Die vielen Animationen für den Besuch der Agafay-Wüste weckte auch in uns die Lust für dieses ultimative Abenteuer vor der Haustür von Marrakech. Wieso nicht auch dieser Wüste einen Besuch abstatten; vom städtischen Umfeld hatten wir bereits genug. Also, nichts wie hinaus zur nächsten (touristisch) bedeutenden Wüste. Doch die Enttäuschung unsererseits war gross: Mit den Ergs im südlichen Marokko noch den Sanddünen bei Agadir kann diese Gegend kaum mithalten. Doch der Kommerz war riesig; busweise wurden die hungrigen Abenteurer in diese Steinwüste gekarrt, wo nebst Quad- und Dromedartouren in den unzähligen Partyzelten zu den abendlichen Shows geladen wurde. Der Lärm dröhnte weit über Mitternacht hinaus in die Wüstenlandschaft. Nebst einheimischer Musik, die in Lautstärke kaum zu überbieten war, meinten wir, dass irgendwoher „Ballermann Musik“ durch die Landschaft dröhnte. Wow; welch Abenteuer hier draussen vor den Toren von Marrakech den Touristen angeboten wird!
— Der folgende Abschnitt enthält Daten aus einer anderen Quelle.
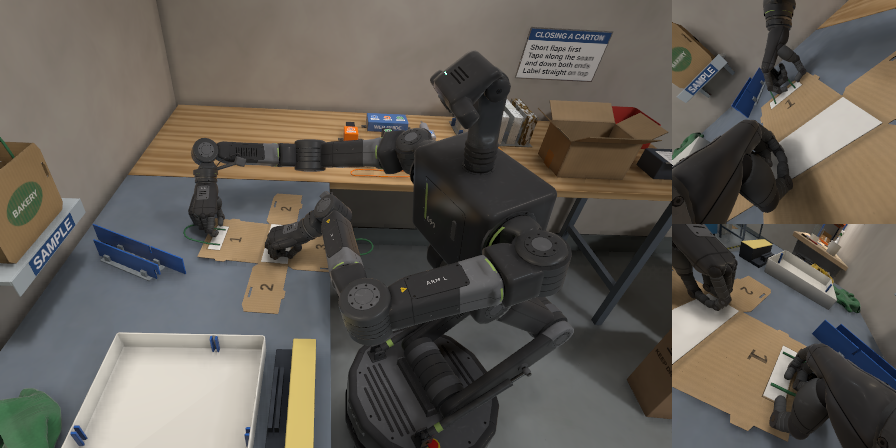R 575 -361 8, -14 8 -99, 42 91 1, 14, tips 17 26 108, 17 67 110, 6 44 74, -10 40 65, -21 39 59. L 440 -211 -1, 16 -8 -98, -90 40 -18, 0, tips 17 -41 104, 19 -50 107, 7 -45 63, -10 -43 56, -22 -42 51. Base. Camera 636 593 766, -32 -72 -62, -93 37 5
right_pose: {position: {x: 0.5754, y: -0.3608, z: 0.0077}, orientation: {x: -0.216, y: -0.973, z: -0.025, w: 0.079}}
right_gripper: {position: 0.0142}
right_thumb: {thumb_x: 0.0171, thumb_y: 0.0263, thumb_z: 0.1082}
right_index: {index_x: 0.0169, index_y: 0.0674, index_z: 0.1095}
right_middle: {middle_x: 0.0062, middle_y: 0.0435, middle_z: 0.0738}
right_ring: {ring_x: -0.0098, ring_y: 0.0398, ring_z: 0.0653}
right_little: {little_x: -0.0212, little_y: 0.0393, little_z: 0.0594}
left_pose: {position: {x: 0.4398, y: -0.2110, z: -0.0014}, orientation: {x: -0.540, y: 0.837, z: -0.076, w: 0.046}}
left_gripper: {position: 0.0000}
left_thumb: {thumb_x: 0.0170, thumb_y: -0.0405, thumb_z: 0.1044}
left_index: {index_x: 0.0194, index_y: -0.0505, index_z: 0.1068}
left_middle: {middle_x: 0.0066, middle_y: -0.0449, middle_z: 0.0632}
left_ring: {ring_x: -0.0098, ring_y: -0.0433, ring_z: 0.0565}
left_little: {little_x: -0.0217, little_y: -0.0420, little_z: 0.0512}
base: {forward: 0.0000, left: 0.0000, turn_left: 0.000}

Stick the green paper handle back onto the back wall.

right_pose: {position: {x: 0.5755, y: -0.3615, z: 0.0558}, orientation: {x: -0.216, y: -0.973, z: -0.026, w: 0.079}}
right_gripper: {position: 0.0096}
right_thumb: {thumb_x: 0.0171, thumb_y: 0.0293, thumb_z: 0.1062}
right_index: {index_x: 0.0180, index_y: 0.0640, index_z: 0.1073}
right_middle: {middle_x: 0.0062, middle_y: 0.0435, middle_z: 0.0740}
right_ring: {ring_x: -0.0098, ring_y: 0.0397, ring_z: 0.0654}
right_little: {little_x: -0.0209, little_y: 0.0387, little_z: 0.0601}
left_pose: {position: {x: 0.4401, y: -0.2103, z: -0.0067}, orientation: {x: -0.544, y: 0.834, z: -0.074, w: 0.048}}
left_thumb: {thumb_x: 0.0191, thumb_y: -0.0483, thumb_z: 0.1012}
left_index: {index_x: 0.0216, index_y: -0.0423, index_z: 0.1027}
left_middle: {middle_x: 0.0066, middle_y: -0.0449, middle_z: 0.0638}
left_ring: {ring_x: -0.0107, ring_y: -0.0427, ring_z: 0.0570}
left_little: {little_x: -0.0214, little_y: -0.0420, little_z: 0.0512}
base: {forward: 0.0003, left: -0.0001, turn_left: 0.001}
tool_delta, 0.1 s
Die Angebote waren jedenfalls mehr als nur „happig“ und hat nichts mehr mit Folklore und Brauchtum zu tun. Wir packten erneut unsere Sachen, fuhren den sandaufwirbelnden Quads nach und hoffen im mittleren Atlas andere Dinge zu erleben. Wir sind jedenfalls gespannt, welche ultimativen Dinge dort auf uns zukommen werden.